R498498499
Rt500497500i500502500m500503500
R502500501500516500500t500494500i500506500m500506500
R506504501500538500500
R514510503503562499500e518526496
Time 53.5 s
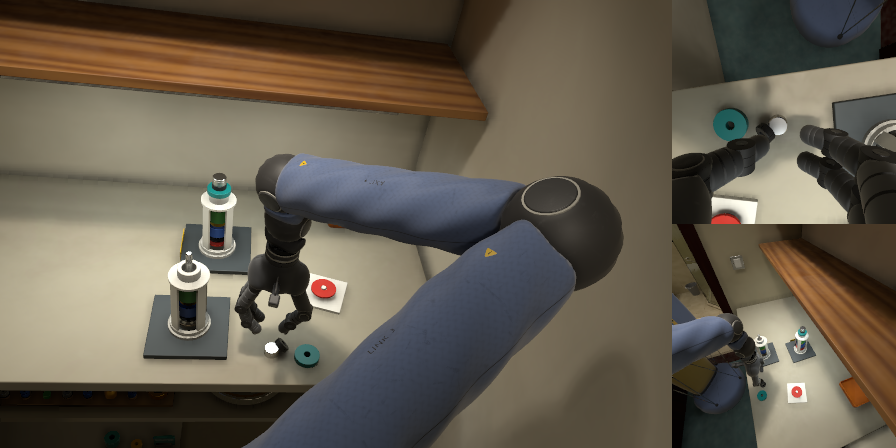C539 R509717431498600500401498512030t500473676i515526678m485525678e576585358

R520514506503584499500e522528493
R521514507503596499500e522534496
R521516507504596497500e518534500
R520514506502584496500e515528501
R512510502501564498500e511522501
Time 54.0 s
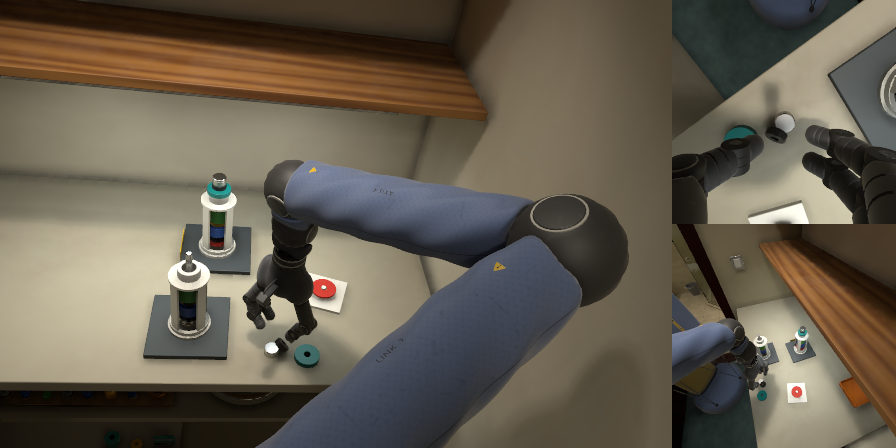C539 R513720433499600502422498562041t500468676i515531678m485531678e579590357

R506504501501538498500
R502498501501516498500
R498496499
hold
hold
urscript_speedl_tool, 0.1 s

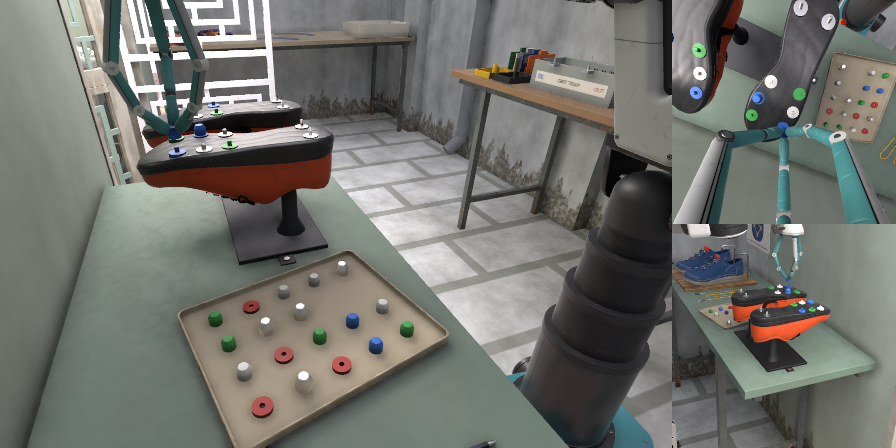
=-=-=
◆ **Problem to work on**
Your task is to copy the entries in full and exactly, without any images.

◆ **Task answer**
R498498499
Rt500497500i500502500m500503500
R502500501500516500500t500494500i500506500m500506500
R506504501500538500500
R514510503503562499500e518526496
Time 53.5 s
C539 R509717431498600500401498512030t500473676i515526678m485525678e576585358

R520514506503584499500e522528493
R521514507503596499500e522534496
R521516507504596497500e518534500
R520514506502584496500e515528501
R512510502501564498500e511522501
Time 54.0 s
C539 R513720433499600502422498562041t500468676i515531678m485531678e579590357

R506504501501538498500
R502498501501516498500
R498496499
hold
hold
urscript_speedl_tool, 0.1 s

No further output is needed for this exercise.